The primary goal of Figure Facts is to shift students’ focus away from the text of primary research articles and encourage them to spend more time interpreting the data figures. A secondary goal of the template is to provide a structured reading experience that reduces the frustration and anxiety that may serve as a barrier to student learning (Pekrun et al., 2002). To determine whether Figure Facts meets these educational objectives, the lead author (J.E.R.) implemented Figure Facts in an undergraduate cellular neuroscience course for two semesters. In the second semester, the authors measured whether students who used Figure Facts spent more time examining data figures in primary research papers. The authors also tested the assumption that a course based in primary literature improves students’ data interpretation skills. Finally, the authors examined students’ attitudes toward Figure Facts and determined whether this approach alleviates some of the frustration and anxiety that can reduce student learning (Pekrun et al., 2002).
METHODS
The Figure Facts Template
The Figure Facts template is a Microsoft Word table that students fill in electronically as they read a primary research article in preparation for class (Figure 1). The upper section of the Figure Facts template is devoted to the introduction of the paper. Students are asked to read the introduction carefully and fill in four key pieces of information that help them to identify the rationale for the experiments presented in the paper. First, they state the “broad topic” and the “specific topic” addressed by the research. These prompts serve to reinforce the relationship between the research paper and the current course subject matter, while simultaneously narrowing the focus of the paper. Next, the students identify “what is known.” Here, the students summarize previous findings that led to the current study. Listing prior knowledge is especially useful, in that it provides context for the paper and demonstrates continuity of the research process. Students should recognize that research builds on previous findings, and experiments are often based on unanswered questions generated by earlier studies. Finally, students state the “experimental question,” which prompts them to articulate the central question around which the paper's experiments are based.

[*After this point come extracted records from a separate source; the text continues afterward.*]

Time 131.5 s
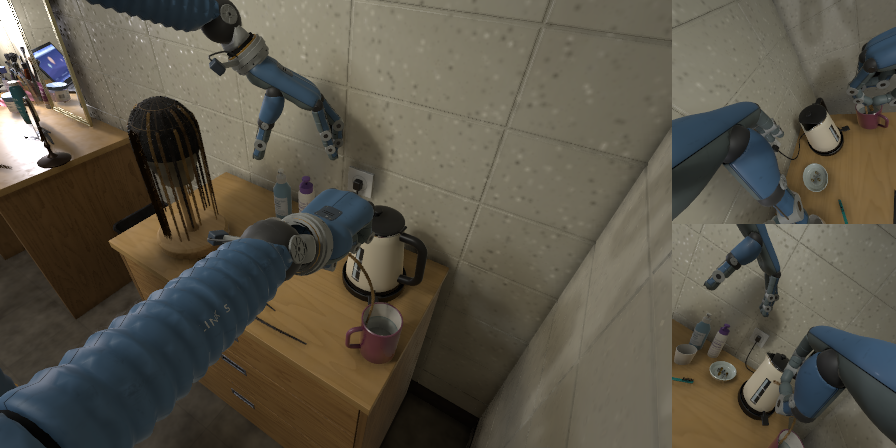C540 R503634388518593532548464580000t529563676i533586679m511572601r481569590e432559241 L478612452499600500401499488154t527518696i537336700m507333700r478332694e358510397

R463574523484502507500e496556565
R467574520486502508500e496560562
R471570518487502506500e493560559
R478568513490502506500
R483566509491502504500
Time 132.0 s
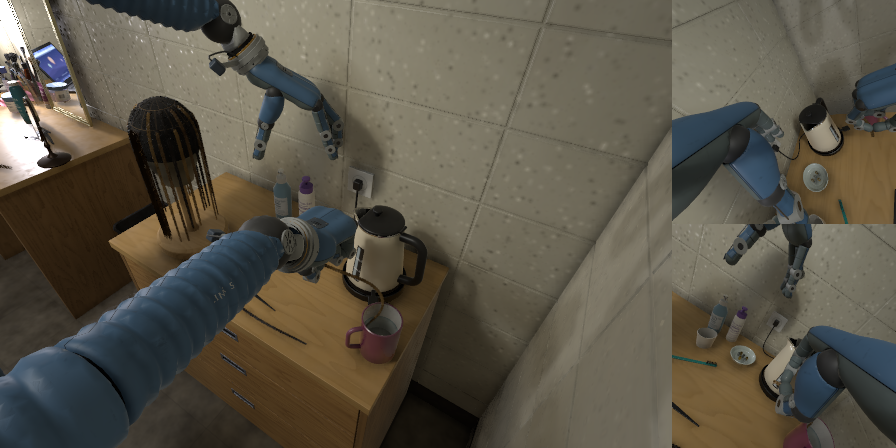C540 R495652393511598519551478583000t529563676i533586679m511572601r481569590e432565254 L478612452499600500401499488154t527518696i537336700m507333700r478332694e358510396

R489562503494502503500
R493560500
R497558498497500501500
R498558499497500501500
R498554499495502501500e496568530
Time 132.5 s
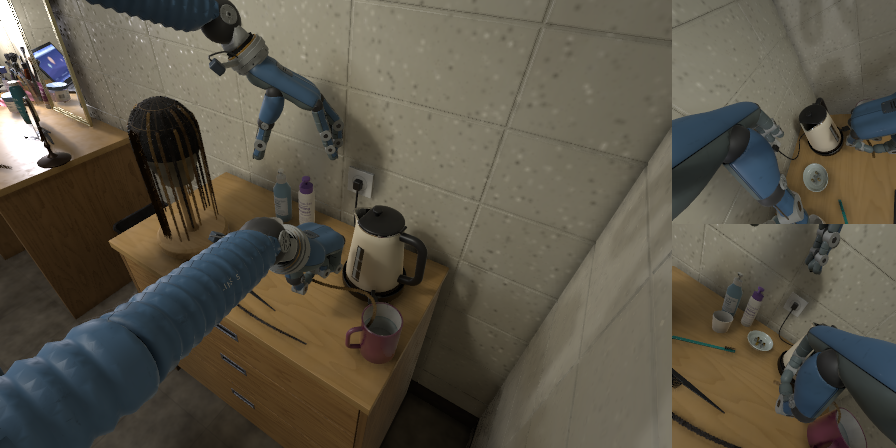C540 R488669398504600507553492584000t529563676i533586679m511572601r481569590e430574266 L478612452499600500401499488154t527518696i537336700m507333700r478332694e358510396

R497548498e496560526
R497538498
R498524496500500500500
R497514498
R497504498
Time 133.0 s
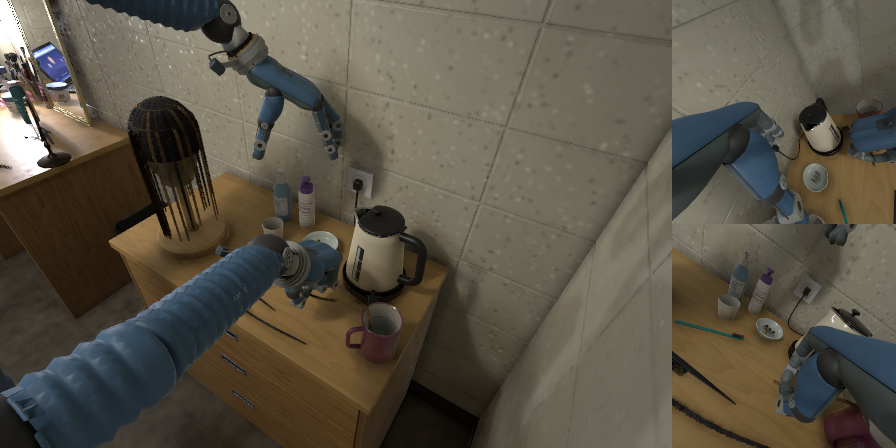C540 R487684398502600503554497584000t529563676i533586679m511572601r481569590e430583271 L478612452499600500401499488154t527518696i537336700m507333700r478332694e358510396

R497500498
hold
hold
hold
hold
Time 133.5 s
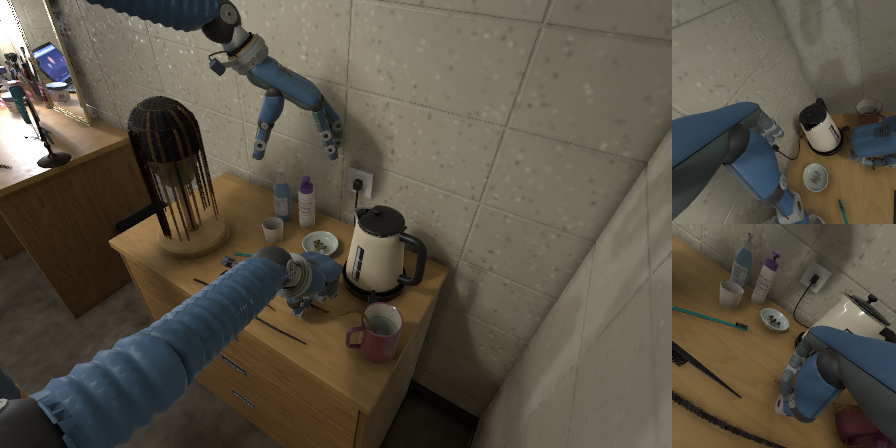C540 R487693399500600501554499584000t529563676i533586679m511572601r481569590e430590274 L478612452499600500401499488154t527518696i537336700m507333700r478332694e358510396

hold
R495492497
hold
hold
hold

The main body of the template is devoted to the data figures of the primary research article. For each figure panel, students describe the specific experimental technique performed by the investigators. In the parallel column, students state the result and conclusion that can be drawn from each experiment. When filling out the template, students are instructed to dissect each figure before reading the corresponding text in the results section. They are asked to use their own words to describe the methods and results, rather than paraphrasing the figure legend or copying information from the text. Having students use their own words encourages students to interpret the data independent of the author's interpretation. Students are also advised to use short phrases and abbreviations, rather than complete sentences, to minimize distraction from reading and understanding the paper itself.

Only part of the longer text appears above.